If you enjoyed the high-beta, volatile swings of EXAS stock, ABT stock will feel much more conservative. However, it offers a much safer, dividend-backed vehicle to participate in the long-term secular growth of early cancer detection.


Frequently Asked Questions (FAQs)

Can I still buy EXAS stock?

No. Exact Sciences was officially acquired by Abbott Laboratories on March 23, 2026, and its common shares were delisted from the Nasdaq. You can no longer purchase EXAS shares on any public stock exchange.

What happens if I still hold physical stock certificates for Exact Sciences?

If you possess physical paper stock certificates for EXAS, they no longer represent equity in the company.
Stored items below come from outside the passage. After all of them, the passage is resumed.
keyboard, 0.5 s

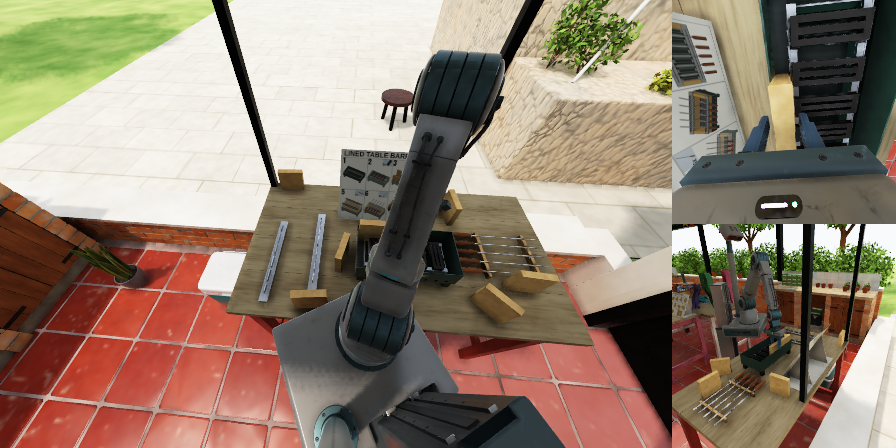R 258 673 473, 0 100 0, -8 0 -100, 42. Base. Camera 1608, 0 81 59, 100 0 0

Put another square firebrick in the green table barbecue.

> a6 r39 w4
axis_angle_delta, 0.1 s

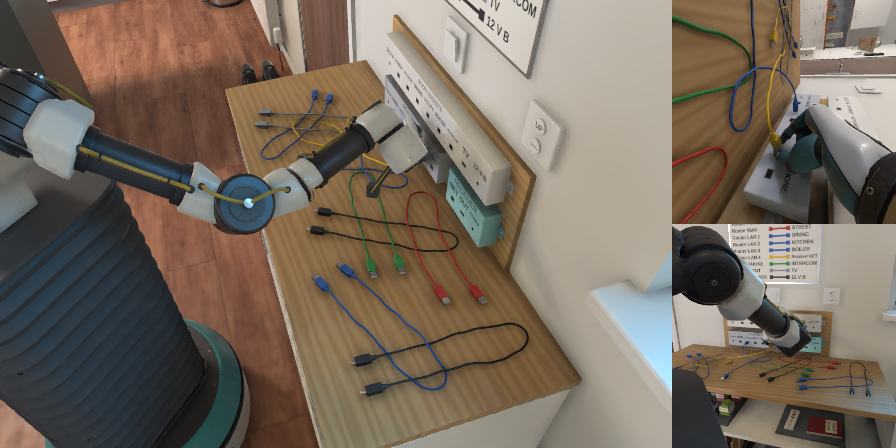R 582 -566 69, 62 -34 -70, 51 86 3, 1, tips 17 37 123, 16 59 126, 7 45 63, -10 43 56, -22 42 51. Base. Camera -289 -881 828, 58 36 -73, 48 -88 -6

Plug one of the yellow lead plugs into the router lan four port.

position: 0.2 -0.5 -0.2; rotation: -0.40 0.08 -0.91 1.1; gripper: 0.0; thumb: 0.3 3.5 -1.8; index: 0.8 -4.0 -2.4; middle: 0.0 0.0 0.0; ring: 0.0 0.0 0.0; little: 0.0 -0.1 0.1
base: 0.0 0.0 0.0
You must contact Exact Sciences’ designated paying agent (typically Computershare or the transfer agent listed in the merger proxy) to surrender your physical certificates in exchange for the cash payout of $105.00 per share, less any applicable taxes.

Why did the stock price stop at $104.91 instead of exactly $105.00 before closing?
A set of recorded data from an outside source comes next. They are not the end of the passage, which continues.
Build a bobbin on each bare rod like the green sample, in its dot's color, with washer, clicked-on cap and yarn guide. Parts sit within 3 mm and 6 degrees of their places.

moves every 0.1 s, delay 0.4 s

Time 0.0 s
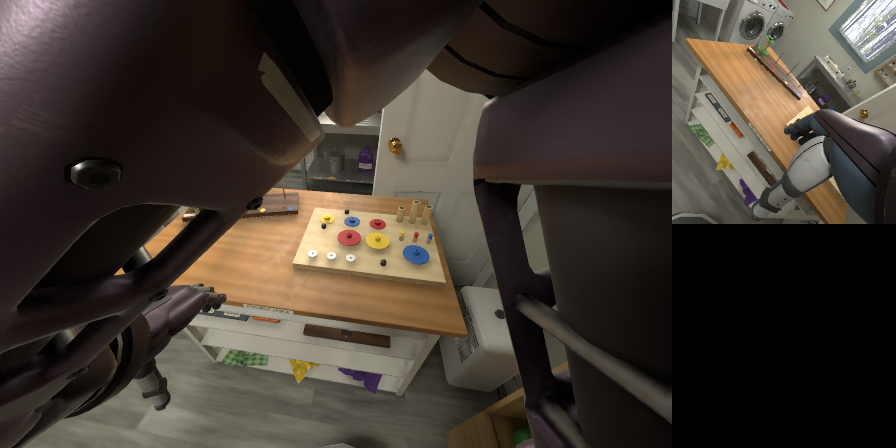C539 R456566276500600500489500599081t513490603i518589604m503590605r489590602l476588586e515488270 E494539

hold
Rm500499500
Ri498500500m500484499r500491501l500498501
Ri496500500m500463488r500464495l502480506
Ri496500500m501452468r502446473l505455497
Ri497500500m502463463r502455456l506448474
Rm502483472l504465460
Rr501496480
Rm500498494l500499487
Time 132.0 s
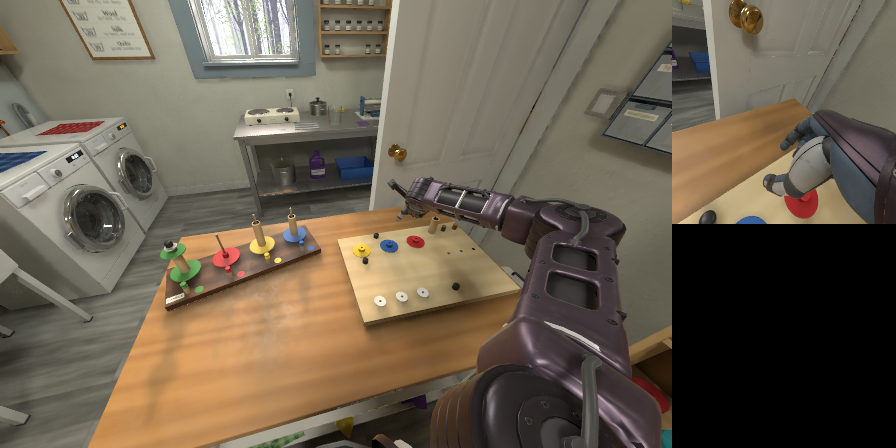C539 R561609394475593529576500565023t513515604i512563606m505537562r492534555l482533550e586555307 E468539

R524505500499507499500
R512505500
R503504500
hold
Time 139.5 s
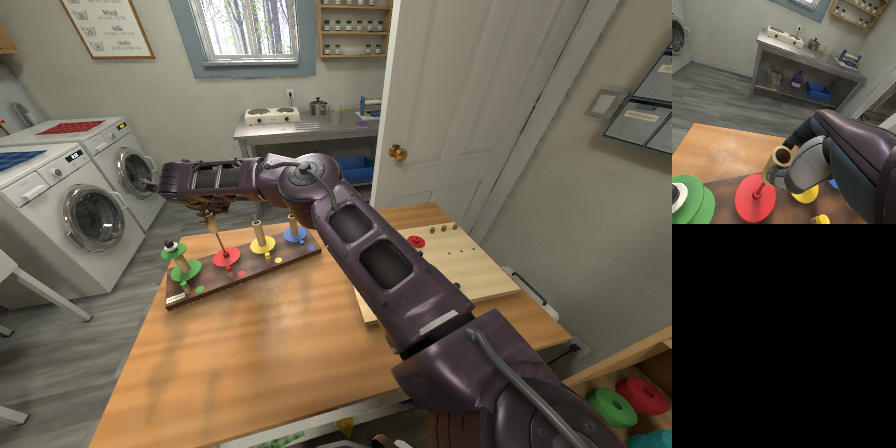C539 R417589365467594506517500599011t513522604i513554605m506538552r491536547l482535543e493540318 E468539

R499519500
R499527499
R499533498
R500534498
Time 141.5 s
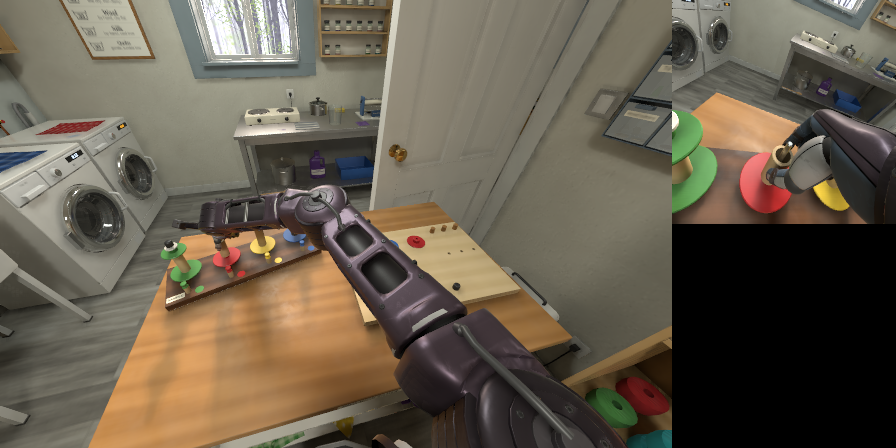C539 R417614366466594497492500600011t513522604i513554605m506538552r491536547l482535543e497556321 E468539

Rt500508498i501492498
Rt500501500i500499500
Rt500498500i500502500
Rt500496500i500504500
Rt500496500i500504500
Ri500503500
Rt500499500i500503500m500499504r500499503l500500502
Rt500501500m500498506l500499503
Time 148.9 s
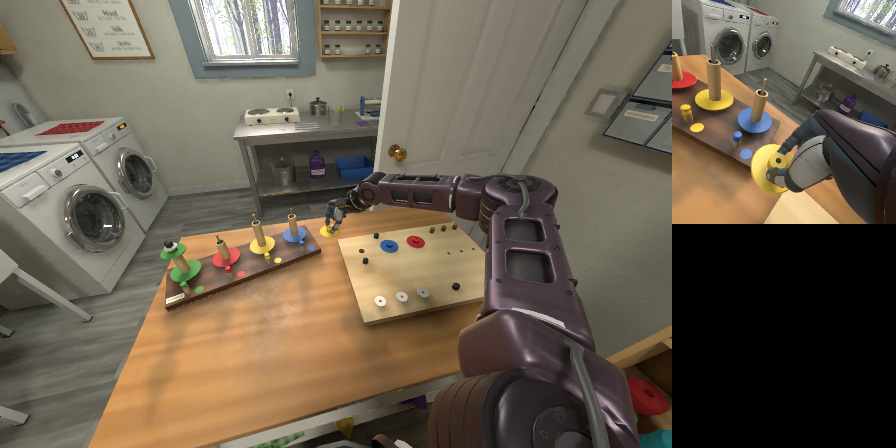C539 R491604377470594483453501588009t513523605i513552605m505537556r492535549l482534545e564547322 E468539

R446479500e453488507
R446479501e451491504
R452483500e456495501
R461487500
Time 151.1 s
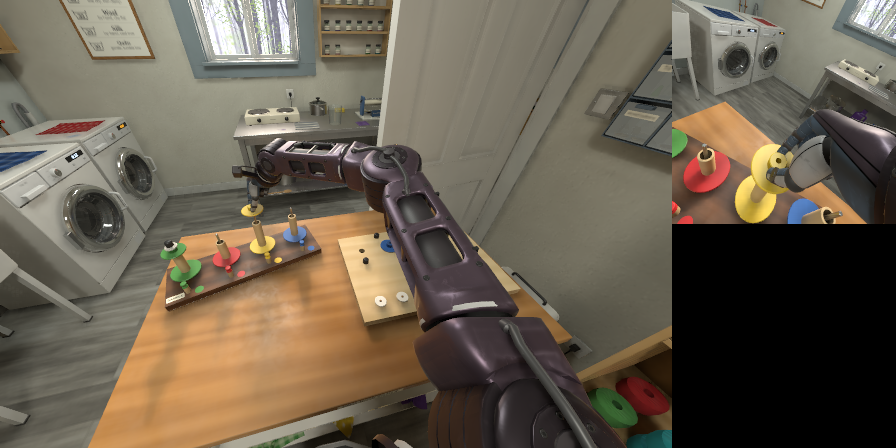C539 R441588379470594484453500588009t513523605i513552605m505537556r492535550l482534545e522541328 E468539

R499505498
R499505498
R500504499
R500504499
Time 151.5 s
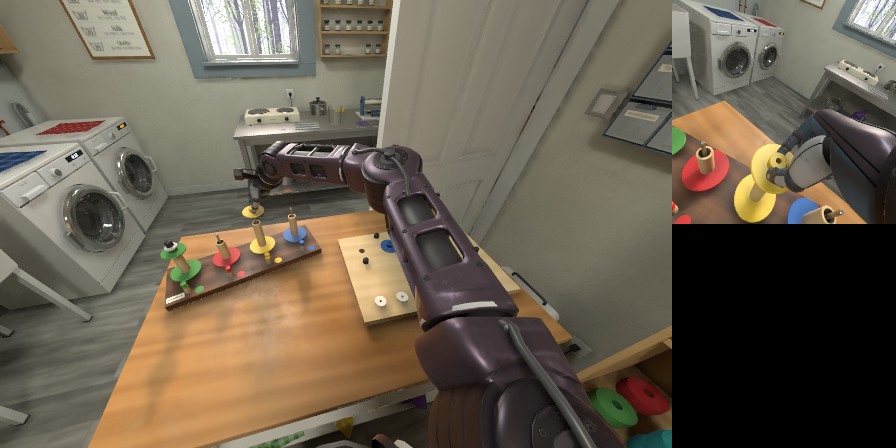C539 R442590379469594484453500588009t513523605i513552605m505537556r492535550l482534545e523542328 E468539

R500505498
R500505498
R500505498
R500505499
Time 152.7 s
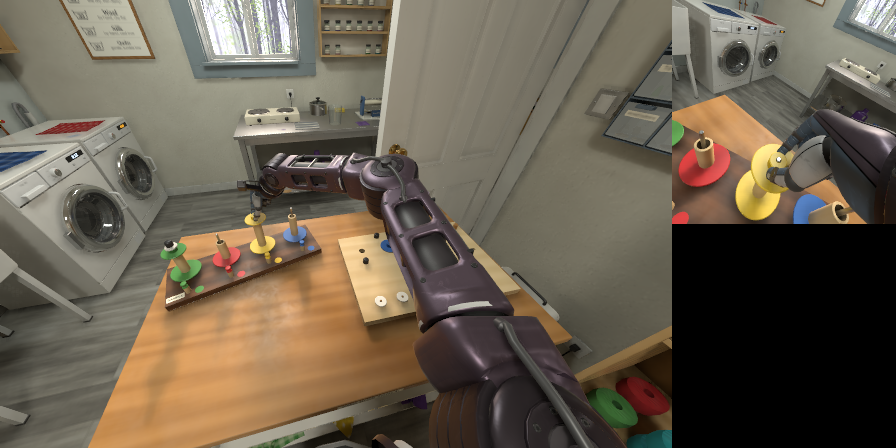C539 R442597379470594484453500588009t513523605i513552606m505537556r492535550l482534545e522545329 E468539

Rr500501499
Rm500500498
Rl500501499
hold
In the days leading up to the final closing on March 23, 2026, EXAS stock traded at a very slight discount to the $105.00 buyout price (often closing around $104.91). This minor gap represents the "merger arbitrage spread," which reflects the time-value of money and the microscopic risk that the deal might fail to close at the very last second. Once the merger closed, all remaining shares were converted to the full $105.00 cash value.
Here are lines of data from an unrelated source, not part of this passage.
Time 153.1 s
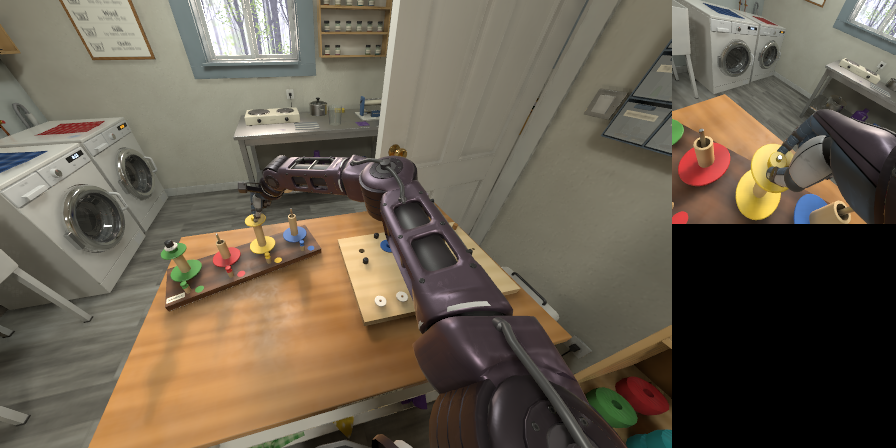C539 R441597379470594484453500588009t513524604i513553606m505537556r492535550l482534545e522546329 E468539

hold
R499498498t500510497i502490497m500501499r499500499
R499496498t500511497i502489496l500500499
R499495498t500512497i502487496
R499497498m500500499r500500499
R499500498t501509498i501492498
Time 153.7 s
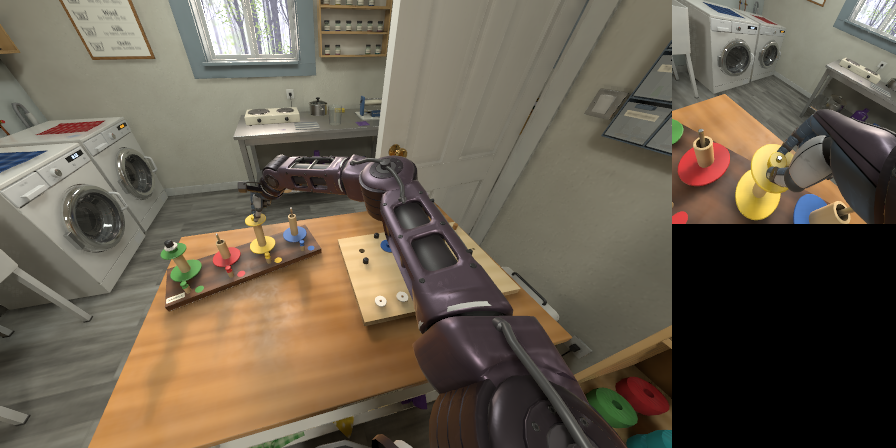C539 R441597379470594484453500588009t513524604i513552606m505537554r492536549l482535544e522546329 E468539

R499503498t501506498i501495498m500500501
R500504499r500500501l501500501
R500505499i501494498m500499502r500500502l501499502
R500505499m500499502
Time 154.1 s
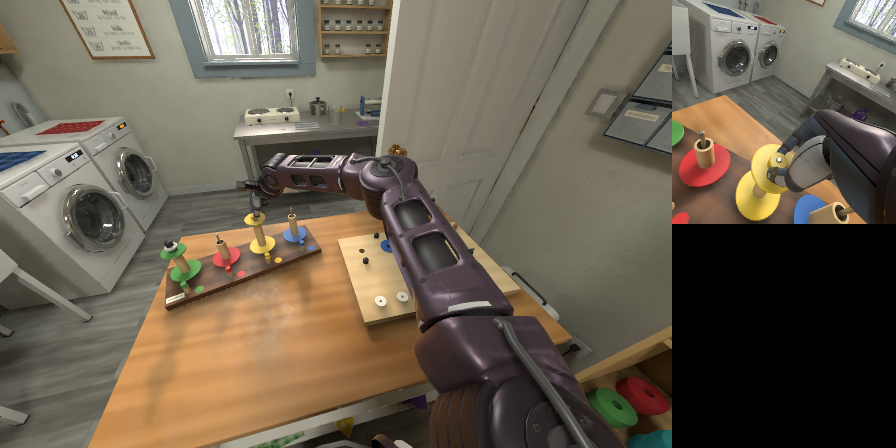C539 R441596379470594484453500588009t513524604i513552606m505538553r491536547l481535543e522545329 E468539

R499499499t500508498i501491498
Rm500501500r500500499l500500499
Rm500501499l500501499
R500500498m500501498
Is there a way to roll over my EXAS cash payout tax-free?

If your EXAS shares were held in a taxable brokerage account, the cash payout is automatically considered a taxable sale, and you cannot roll it over tax-free. However, if your shares were held inside a tax-advantaged account like an IRA or 401(k), the cash remains tax-sheltered, and you can freely reinvest it into other equities or funds within that account without triggering any capital gains taxes.

Who is the main competitor to Cologuard and Abbott in non-invasive screening?

Following the merger, Abbott's primary competitors in the non-invasive colorectal screening space are Geneoscopy, which produces the FDA-approved ColoSense stool RNA test, and Guardant Health, which manufactures the FDA-approved Shield blood test.


Conclusion: The End of an Era, the Start of a Diagnostics Giant

The retirement of the exas stock ticker marks the end of a legendary chapter in biotechnology history. From a micro-cap company trading below $5.00 a share during its darkest days in 2015, Exact Sciences persevered to become a household name in medical diagnostics, ultimately delivering a massive $21 billion exit to its loyal shareholders.

For former investors, the immediate focus must shift to tax planning to mitigate the impact of the cash payout on your 2026 tax returns, particularly if you are an employee dealing with accelerated equity vesting.

Looking forward, the spirit and technology of Exact Sciences live on. By transitionally shifting capital into Abbott Laboratories (NYSE: ABT), you can continue to support the mission of early cancer detection while enjoying the stability, cash flow, and dividend security of one of the world's most robust healthcare giants.